URBANA, Ill.—While more than 4 million protein sequences have been identified in various genomes, the functions of more than half of these remain unknown or uncertain. Homology modeling provides some hints, but there are many examples where this method has led to false assumptions. Thus, researchers at the University of Illinois at Urbana-Champaign, University of California, San Francisco, and the Albert Einstein College of Medicine improved the odds by adding in silico docking.
As they describe in Nature Chemical Biology, the researchers examined an unknown protein with 35% sequence identity to the enolase family of enzymes. Using ESI-MS and polarimetry, they found that although the protein could bind the dipeptide targets of enolases, the kinetics were insufficient for the dipeptides to be the natural ligands. When they tested N-succinyl L-amino acids, however, the kinetics were much better.
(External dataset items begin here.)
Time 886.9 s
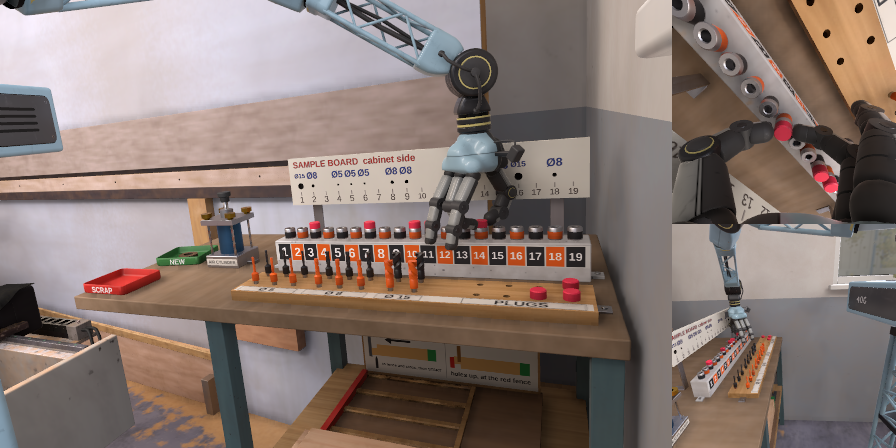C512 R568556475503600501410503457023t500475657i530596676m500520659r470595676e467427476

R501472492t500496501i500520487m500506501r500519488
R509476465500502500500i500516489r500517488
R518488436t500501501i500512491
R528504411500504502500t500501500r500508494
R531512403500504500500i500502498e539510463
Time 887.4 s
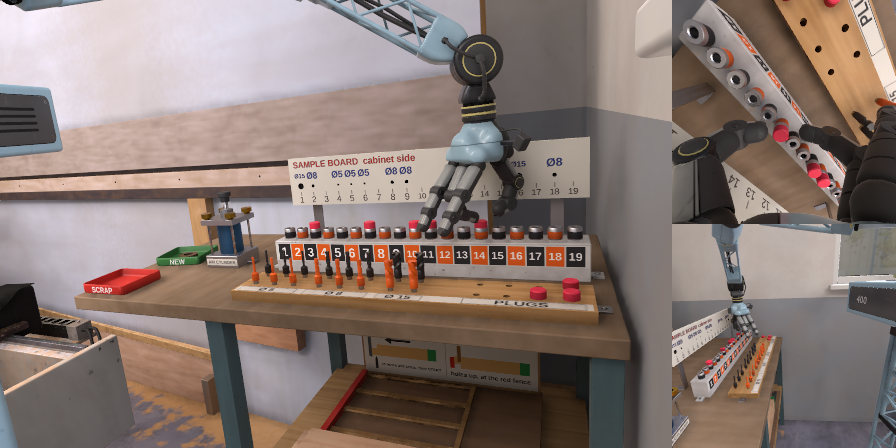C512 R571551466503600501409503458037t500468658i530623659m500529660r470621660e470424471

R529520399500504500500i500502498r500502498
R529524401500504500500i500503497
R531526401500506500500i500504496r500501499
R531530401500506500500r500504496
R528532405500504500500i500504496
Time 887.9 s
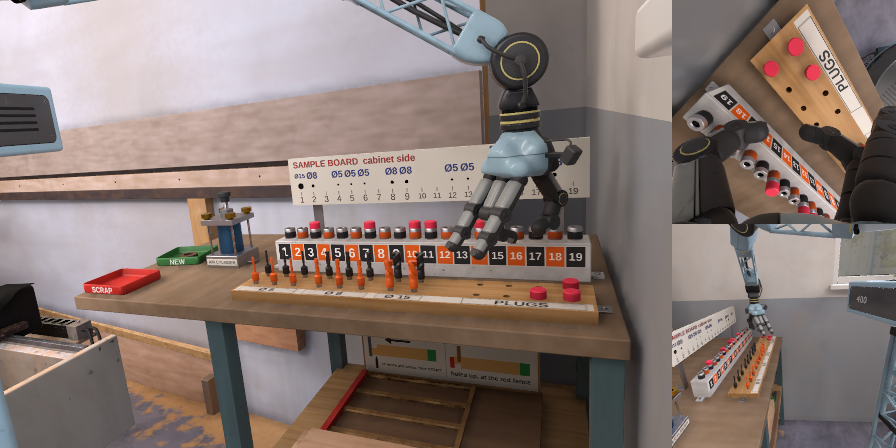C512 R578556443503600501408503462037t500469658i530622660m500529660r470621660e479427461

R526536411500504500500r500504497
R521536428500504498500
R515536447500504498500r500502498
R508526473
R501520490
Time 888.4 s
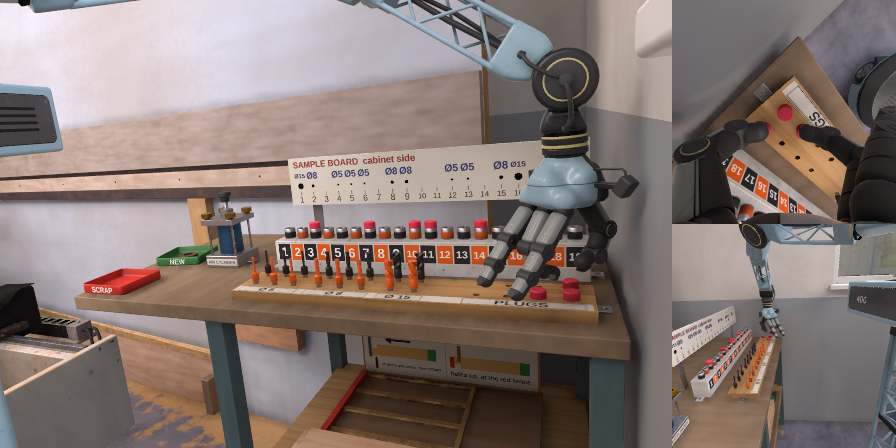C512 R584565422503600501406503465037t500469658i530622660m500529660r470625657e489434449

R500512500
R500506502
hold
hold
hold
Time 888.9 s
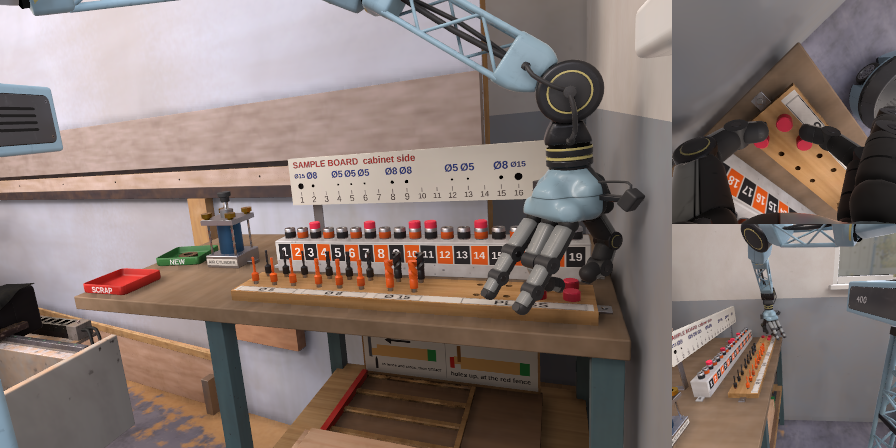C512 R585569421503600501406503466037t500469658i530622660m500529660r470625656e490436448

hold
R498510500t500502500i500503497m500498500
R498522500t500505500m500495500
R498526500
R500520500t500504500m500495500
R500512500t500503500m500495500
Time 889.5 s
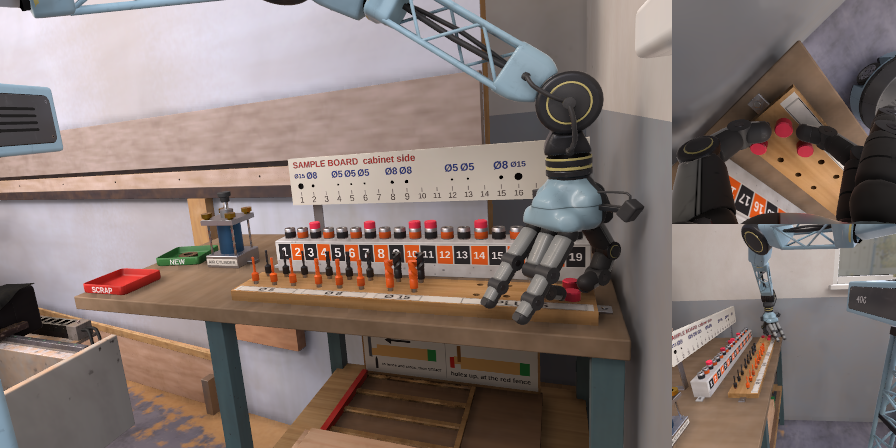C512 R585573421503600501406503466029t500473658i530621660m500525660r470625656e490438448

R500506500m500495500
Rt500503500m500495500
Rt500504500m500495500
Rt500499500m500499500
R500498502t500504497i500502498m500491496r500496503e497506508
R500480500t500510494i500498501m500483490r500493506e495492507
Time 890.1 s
Using Glide, they then docked a library of dipeptides and N-succinyl L-amino acids into an enolase-based homology model (using Prime), allowing sidechain flexibility because they weren't using an experimental structure. Consistent with the experimental results, top ranked ligands included N-succinyl L-arginine and L-lysine, suggesting that the unknown protein was an N-succinyl L-amino acids racemase, not an enolase.
The researchers suggest "subject to limitations including incompleteness of the ligand library and ligand-specific conformational changes, our approach should be useful for facilitating functional assignments of many unknown proteins for which only sequence information is available."